Several members of the Veterans for Peace were arrested and tossed in jail for quietly protesting at a Veterans Day event sponsored by the American Legion. Frankly we were quite shocked by this. Oh, not shocked that peaceful protesters are jailed, that happens regularly in Bush America. No, we were shocked that the American Legion got off their bar stools long enough to organized anything other than a dance at their clubhouse.
Eighteen members of Veterans for Peace, an outspoken fraternity of former servicemen opposed to the Iraq War, were arrested by Boston police for disturbing the Veterans Day ceremony on City Hall plaza yesterday, after they lined up across the speakers’ platform with gagged mouths.

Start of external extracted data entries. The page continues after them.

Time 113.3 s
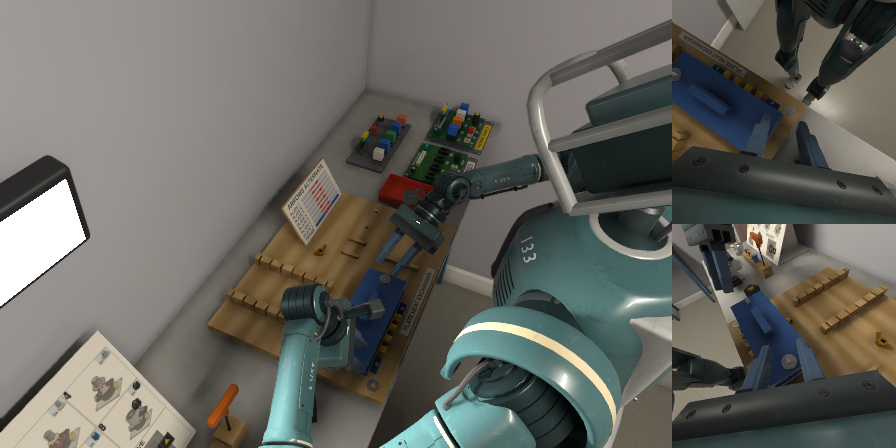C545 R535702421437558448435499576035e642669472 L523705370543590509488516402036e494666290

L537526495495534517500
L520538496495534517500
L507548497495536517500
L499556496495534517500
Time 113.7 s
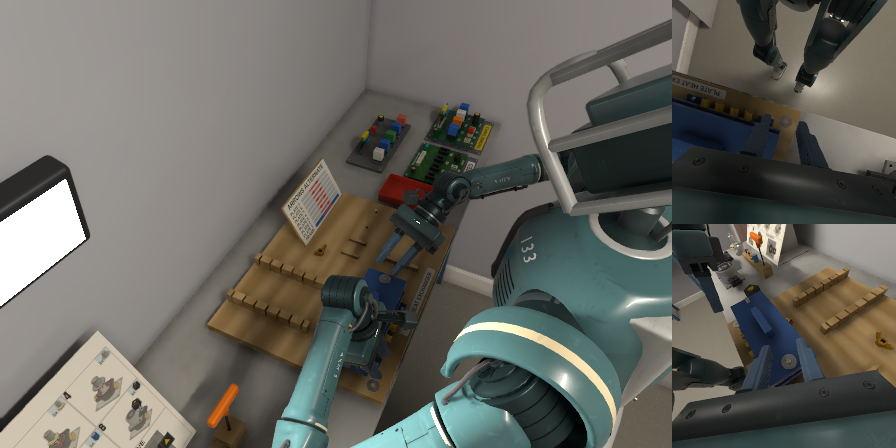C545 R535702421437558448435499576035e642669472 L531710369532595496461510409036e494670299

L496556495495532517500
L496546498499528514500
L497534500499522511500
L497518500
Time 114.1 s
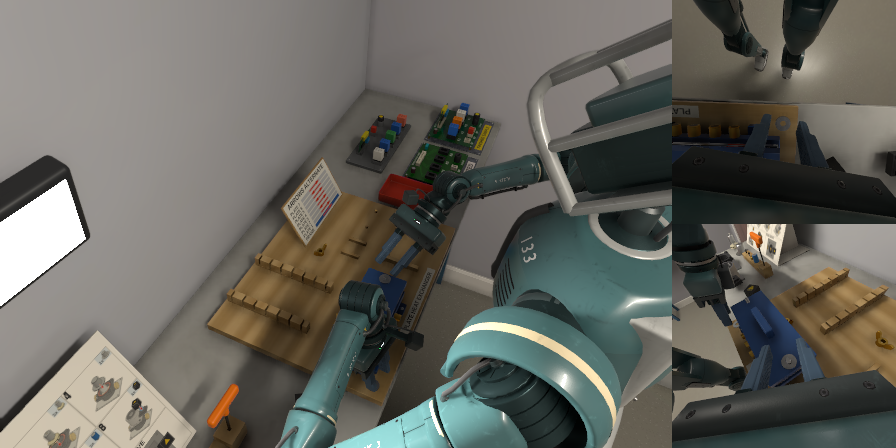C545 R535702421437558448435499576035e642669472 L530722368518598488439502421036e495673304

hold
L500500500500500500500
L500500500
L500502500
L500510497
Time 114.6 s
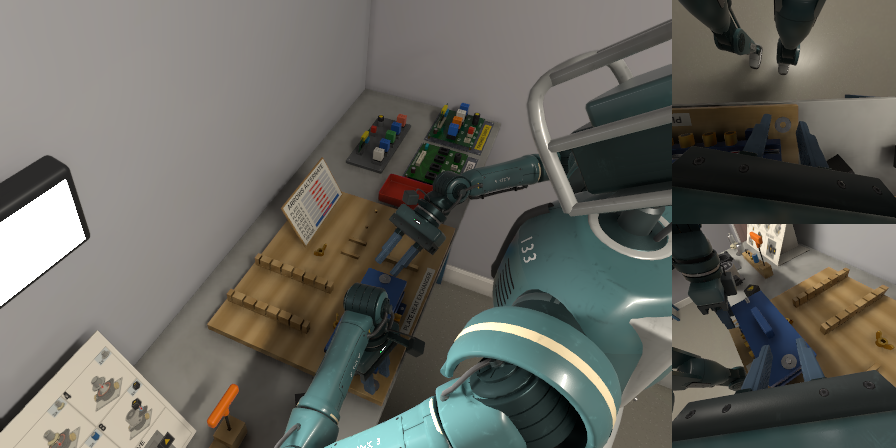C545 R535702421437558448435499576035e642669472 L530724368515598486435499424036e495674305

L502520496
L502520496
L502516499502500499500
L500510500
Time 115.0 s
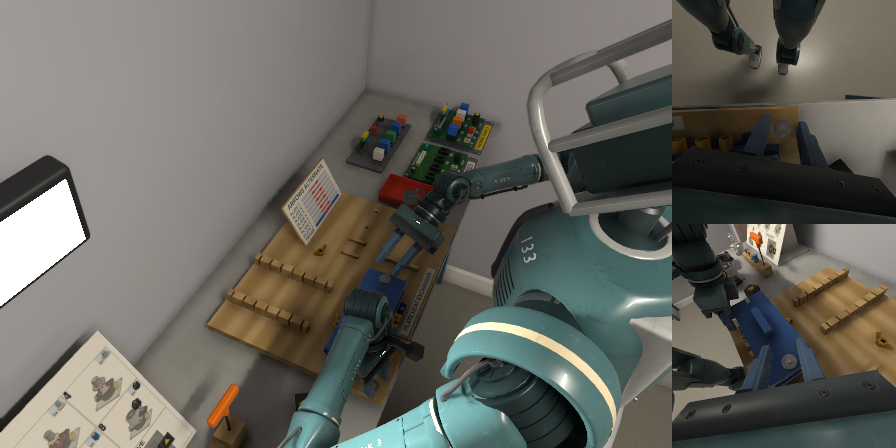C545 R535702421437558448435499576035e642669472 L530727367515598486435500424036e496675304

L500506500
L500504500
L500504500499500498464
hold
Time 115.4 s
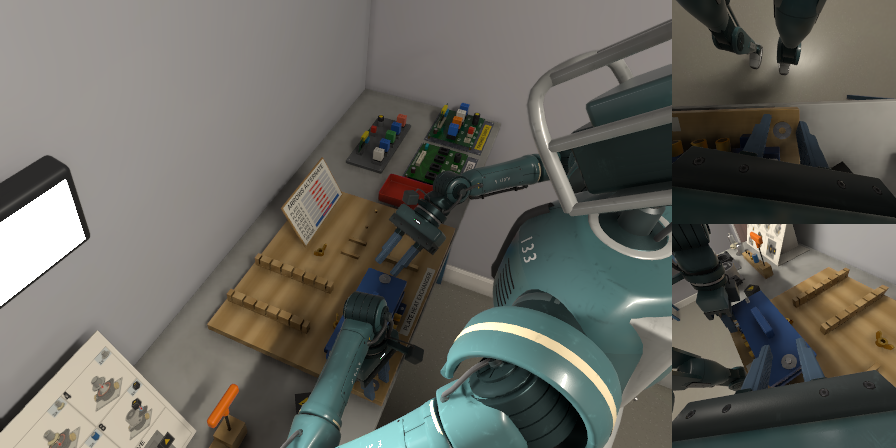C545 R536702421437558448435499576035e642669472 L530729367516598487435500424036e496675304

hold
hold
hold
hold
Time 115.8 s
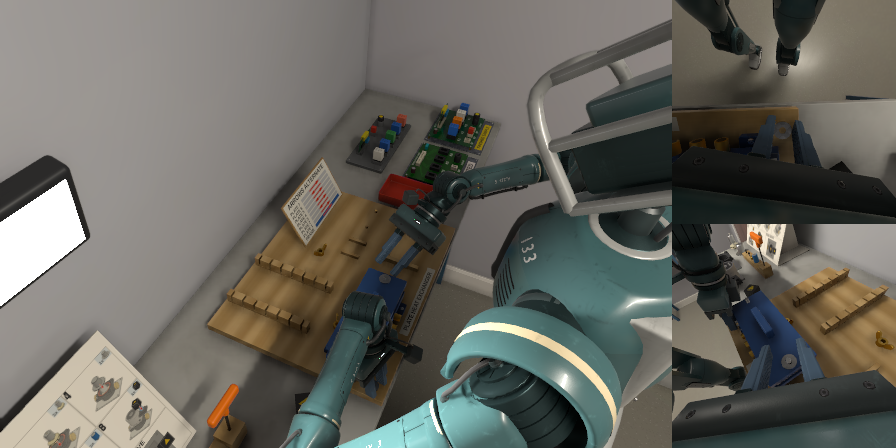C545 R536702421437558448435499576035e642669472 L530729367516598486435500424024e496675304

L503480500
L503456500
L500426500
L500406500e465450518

The group was made to bring up the rear of the annual parade - for which hundreds of patriots lined Boylston and Tremont streets - and were even placed behind the street sweepers.
“They do not want to adhere to our rules of conduct,” James Lawler, commander of the American Legion in Suffolk County, told the Herald, suggesting the protesters’ time would be better spent in Washington, D.C., fighting for benefits and better VA hospitals.
“This is not a political parade,” said Lawler, an Air Force veteran of the Korean War and former Boston police officer, “it’s to show our veterans respect. It kills me that we have service veterans coming back maimed, but all we can do is help them.”
Veterans for Peace member Winston Warfield, a veteran of the Vietnam War, acknowledged Lawler was right about his organization’s political motives, but said, “We’re all servicemen. Some of us have wounds to prove it.”
Both sides were met with applause, whether by tots in strollers waving flags, Marines calling out “Semper Fi!” or modern-day hippies chanting for peace.